And this is absolutely not a problem at all. It’s built to do this. It will take the APC, and AFD trees, as well as the APNI classification and all of our other APNI-like classifications (AMANI and so on). Oh, and I have saved a slot for the herbarium classification – ‘CANB’.

But right now, I am attempting to load 188340 names from APNI into my long-suffering postgres instance running on my macbook. In a single transaction. It’s churning its little heart out, but happily it has a solid-state drive so I don’t have to listen to it weep.

It looks frozen. Wait a moment! I just got another line of output! Maybe I need to break this up somehow.
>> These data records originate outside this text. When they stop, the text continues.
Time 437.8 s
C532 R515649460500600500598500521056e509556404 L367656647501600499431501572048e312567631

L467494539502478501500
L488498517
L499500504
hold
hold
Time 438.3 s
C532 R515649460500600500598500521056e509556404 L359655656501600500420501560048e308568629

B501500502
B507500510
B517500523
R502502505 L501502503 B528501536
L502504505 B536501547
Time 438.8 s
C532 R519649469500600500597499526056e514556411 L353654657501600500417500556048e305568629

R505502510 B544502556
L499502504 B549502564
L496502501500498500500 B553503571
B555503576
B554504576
Or I could just cheat (because I know that all of the nodes that are currently in state foo need to have bar done to them in this particular import).

9PM, I am going home.


It has been some time

October 2, 2014

It has been a while singe I blogged.

The National Species List team is now proceeding with development, with a focus on replacing the existing APNI Oracle Forms app. Data-wise, there are two important components.
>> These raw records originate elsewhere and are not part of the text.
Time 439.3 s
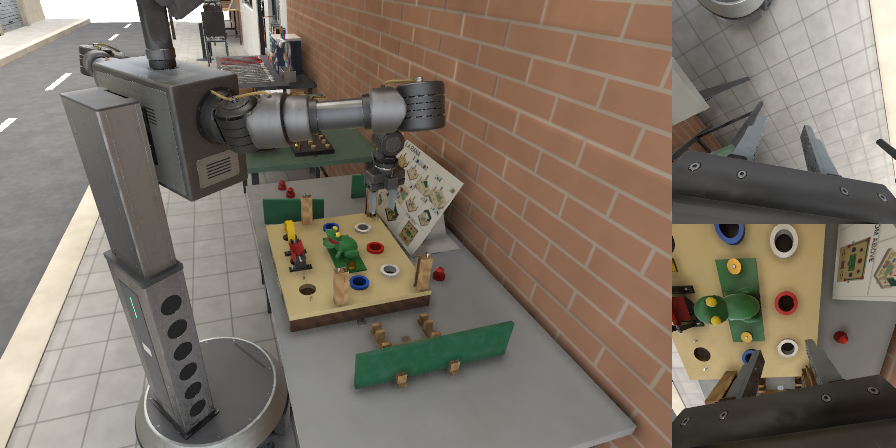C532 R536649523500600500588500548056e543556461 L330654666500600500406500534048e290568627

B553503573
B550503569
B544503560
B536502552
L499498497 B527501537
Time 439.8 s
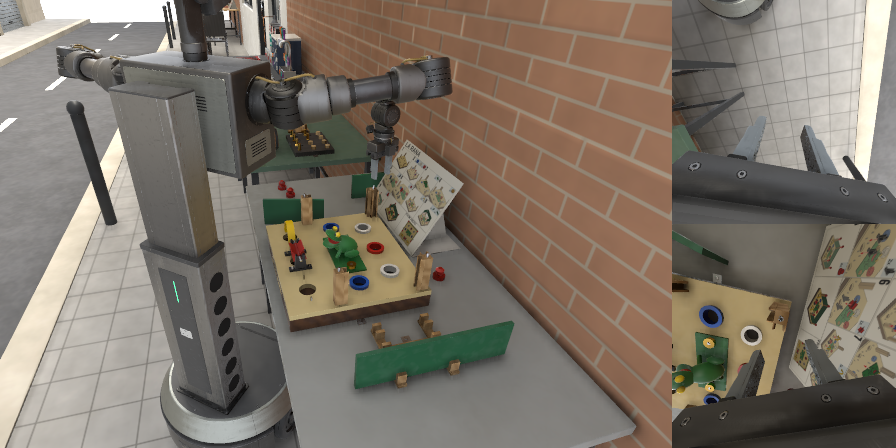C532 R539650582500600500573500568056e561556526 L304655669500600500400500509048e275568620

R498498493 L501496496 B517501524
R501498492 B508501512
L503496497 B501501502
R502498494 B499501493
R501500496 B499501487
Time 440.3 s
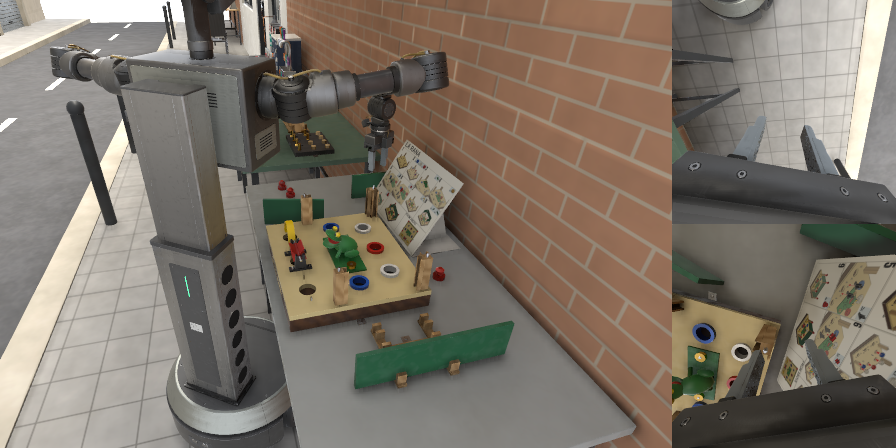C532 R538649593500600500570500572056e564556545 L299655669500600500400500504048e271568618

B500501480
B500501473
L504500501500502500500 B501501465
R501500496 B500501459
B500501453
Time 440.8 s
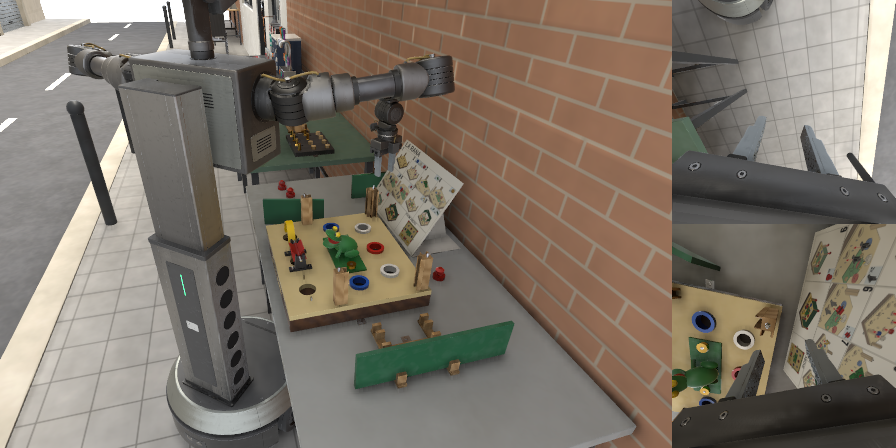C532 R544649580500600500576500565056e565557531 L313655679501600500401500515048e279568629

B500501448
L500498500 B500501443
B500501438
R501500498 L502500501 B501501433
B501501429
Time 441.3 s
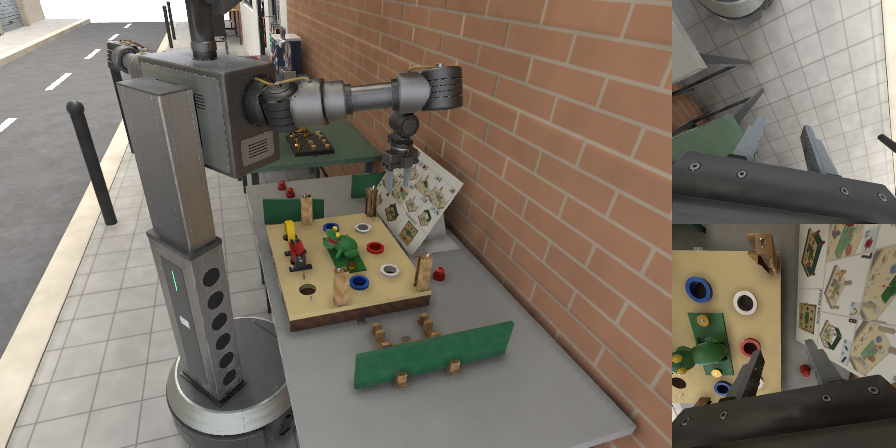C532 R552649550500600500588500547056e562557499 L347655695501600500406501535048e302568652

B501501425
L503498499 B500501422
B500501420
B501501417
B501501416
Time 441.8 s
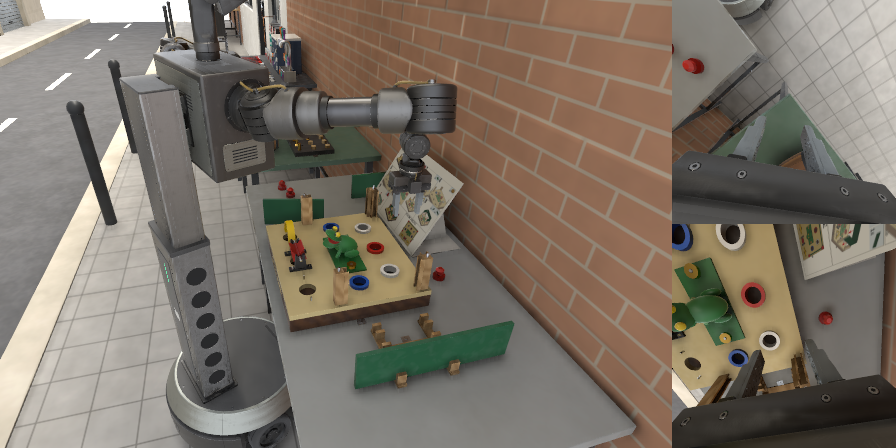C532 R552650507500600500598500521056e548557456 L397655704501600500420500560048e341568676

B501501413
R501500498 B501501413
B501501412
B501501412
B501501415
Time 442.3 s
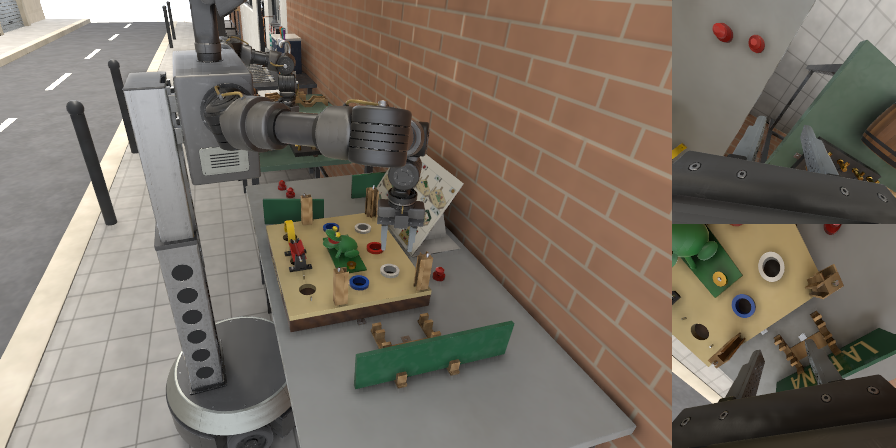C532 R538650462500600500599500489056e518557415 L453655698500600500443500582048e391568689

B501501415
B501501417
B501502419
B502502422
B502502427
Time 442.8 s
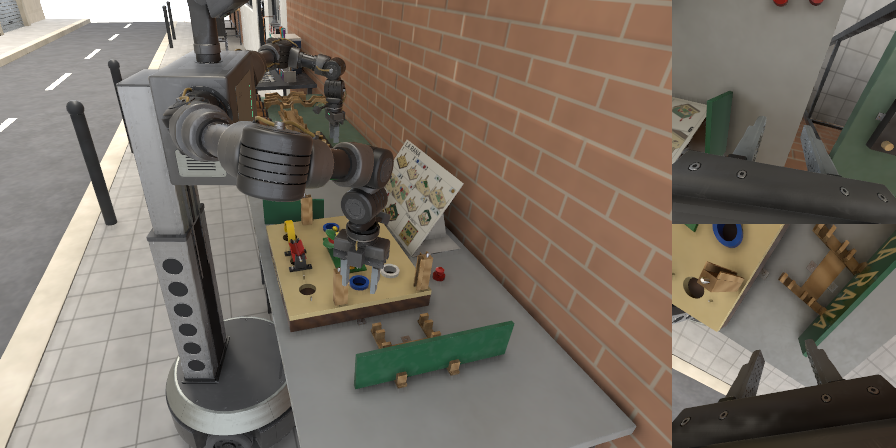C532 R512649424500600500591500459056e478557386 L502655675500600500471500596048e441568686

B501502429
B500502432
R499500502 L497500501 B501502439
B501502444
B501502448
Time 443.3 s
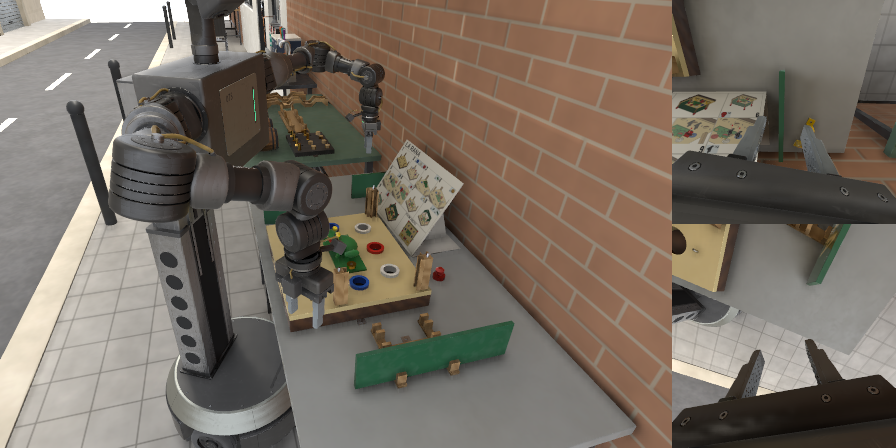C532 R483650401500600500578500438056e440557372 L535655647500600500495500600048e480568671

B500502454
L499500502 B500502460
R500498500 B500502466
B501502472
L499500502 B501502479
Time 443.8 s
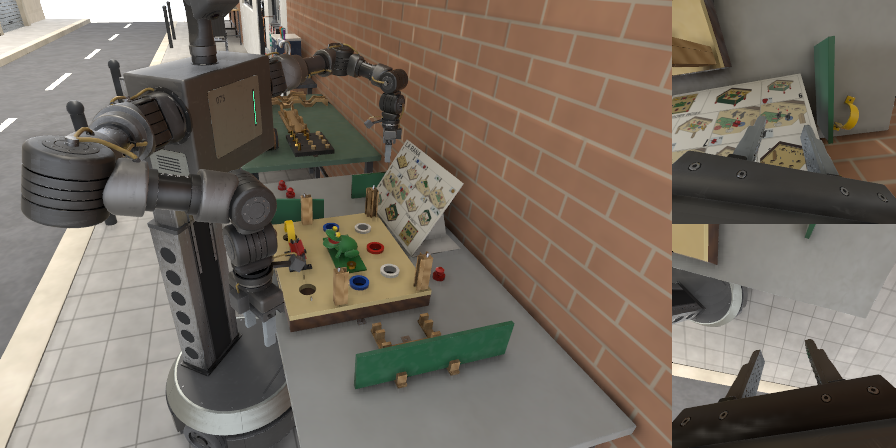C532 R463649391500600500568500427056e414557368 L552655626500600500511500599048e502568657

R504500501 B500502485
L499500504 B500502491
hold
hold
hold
The ‘names’ component is the main focus of APNI, and the one that grapples with the whole question of how taxonomic names are used in scientific publications. The basic idea is first, that whenever a name is used, it’s always used somewhere, and the author who uses that name is almost always citing it from somewhere else – this is simply how the whole process of scholarship works. Second, when a document contains more than one name, they are usually in some sort of relationship to each other at the place they appear.
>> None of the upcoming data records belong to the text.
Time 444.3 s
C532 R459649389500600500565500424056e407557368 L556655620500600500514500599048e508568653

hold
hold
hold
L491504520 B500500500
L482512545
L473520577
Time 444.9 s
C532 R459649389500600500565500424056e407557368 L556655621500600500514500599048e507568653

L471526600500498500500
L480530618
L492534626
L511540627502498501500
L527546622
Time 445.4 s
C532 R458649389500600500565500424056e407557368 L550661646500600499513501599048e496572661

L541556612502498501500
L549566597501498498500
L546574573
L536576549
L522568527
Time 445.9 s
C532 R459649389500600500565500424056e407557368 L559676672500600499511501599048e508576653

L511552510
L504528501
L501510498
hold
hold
Thus name ∩ reference ≡ instance. An instance is (almost always) a citation of some other instance, and it has other instances that it cites in the same place (obviously, this is done as a one to many cited_by value on the target). Of course, these relationships have many, many, many different types and sorting through what they are is a challenge for the scientists. Thus a paper may talk about a name, state that another name used elsewhere is a misspelling, and that a further name used somewhere else is a synonym.

The thing to note is that component mainly stores facts about published names – Dr So-and-so did indeed publish a paper where he used certain names and said certain things about them.

Most of the work done so far has been on this component and on a rather nice web app to replace APNI.

The other opponent is the tree component – my bit. My main focus over the past week or two has been getting the APC classification into it. This is nowhere near as straightforward as you might suppose.

The APC data is ink a table, the pertinent bits being “this id was an apc concept from this date to that date, and it was placed under this other id”.

I have dealt with the issue where the other id does not have a date range that matches the ranges of its sub-ids. This happens a lot, owing to the history of APC. Botanists, it seems, really don’t care much about higher classification above family. So Genus A got declared as being put under family F, then at a later date family F was added to APC (with no declared supertaxon), then at a later date still, once the higher classification was assembled (phylum Ph, class C, order O), F was put into order O where it belongs.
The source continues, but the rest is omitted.